Oxford 方式の歴史は Horace Henry Hart(1840--1916)による表記規則の歴史だと言ってよい。
彼は1883--1915年の間、the University of Oxford の印刷工(Printer)と Oxford University Press(OUP)の責任者(Controller)という位置に就いていた。
彼は OUP での表記規則をまとめて1893年から、OUP の従業員たちに配っていた。これは私家版といえるもので、特に一般向けに公開することを想定したものではなかった。しかし、1904年に彼がロンドンの書店でその小冊子が売りに出されていることを知り、一般向けに出版することとした(Hart's Rules)。これは10年ほどの間に、イギリスを始め、他の英語圏の国にもまたたく間に広がっていった。
2002年に、Hart's Rules を置き換える The Oxford Guide to Style(OGS)が出版されるまで、実に第39版まで重ねた。OGS は、そのままの形で Oxford Style Manual の前半部分に収録された。さらに 2005年には OGS から借用してくる形で、New Hart's Rules が出版される。OGS と Oxford Style Manual は大きい版型の書籍であったが、New Hart's Rules では小さい版型に戻ったので、その名前とともに Hart's Rules は Hart の時代に回帰したと言える。
F. Howard Collins(1857--1910)は1905年に、主に Oxford English Dictionary(OED)の推奨する規則をもとに、Authors' and Printers' Dictionary を出版した。OED をもとにしながらも、彼はそれまで規則の存在しなかった、新しい規則をつくり出した。それは大文字化、イタリック化、句読法などにわたるが、彼は特に serial comma(`Oxford comma')の発案者だと考えられていることで有名である。

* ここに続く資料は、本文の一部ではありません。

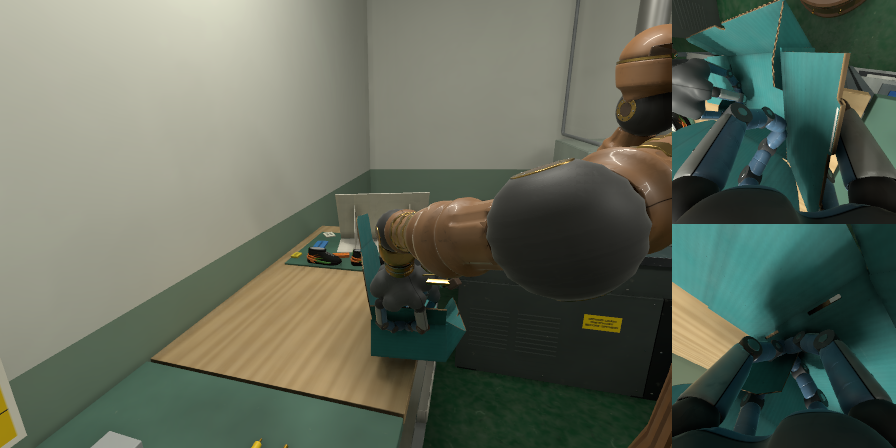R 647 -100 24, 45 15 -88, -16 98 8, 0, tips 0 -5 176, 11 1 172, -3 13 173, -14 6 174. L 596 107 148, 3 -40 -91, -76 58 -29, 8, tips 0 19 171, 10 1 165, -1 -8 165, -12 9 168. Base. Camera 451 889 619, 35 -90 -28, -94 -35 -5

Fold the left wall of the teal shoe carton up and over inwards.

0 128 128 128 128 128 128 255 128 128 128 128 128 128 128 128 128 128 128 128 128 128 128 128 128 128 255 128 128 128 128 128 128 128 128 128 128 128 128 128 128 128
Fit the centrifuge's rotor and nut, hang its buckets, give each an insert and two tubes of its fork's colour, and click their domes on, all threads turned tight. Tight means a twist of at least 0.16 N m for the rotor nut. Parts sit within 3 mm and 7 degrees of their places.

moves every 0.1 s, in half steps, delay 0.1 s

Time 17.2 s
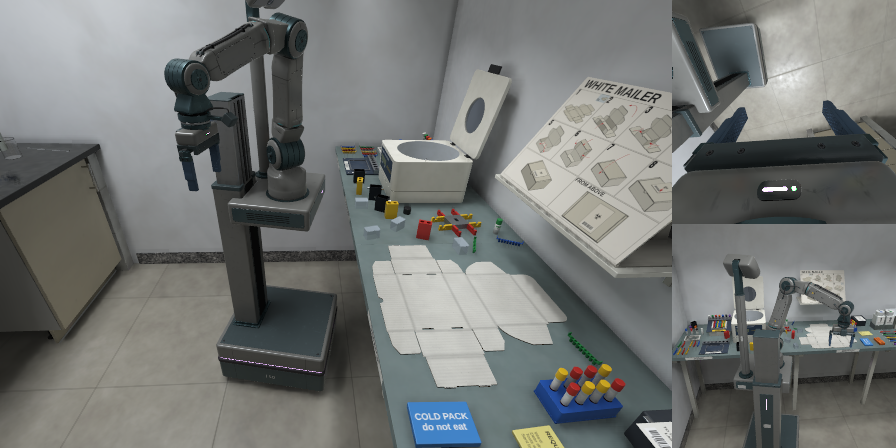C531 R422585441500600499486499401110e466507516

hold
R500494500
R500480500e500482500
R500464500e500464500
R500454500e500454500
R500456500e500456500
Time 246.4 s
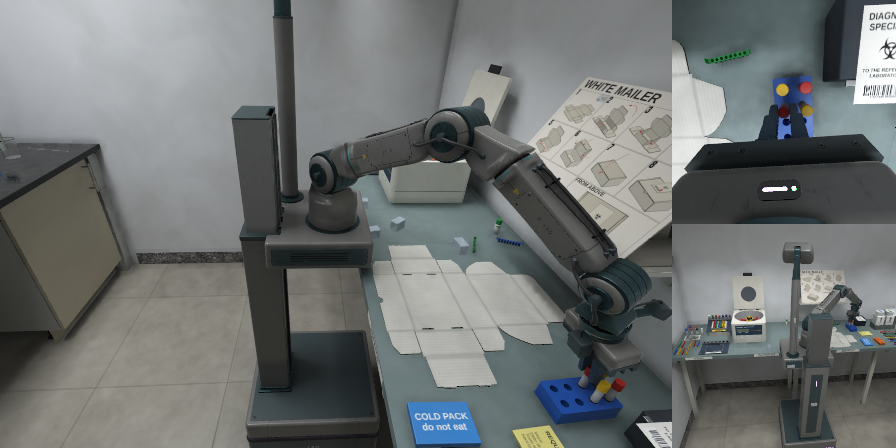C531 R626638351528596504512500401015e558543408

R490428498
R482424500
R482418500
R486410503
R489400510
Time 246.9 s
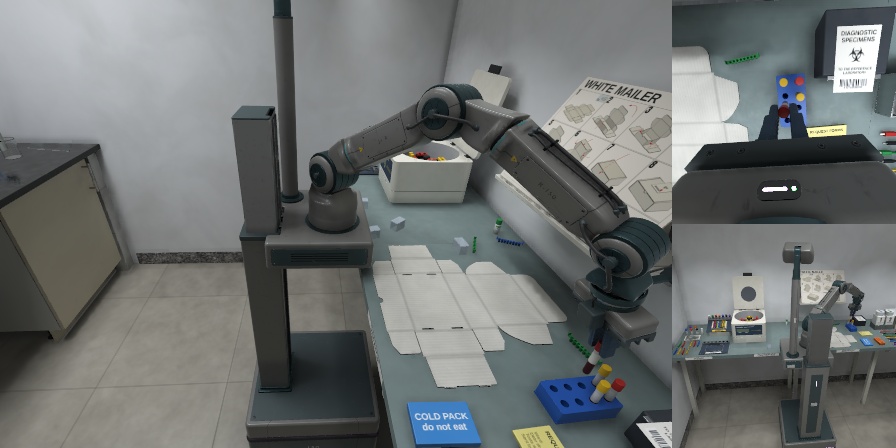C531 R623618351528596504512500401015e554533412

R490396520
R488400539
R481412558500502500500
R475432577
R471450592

1910年に Collins が亡くなってから、Authors' and Printers' Dictionary の第4版以降は Hart が編集を行っている。1981年にはそれを置き換える形で ODWE が出版され、その改訂版が Oxford Style Manual の後半部分に収録された。2005年には New Hart's Rules と一緒に、「新しい」ODWE が小さい版型で出版されている。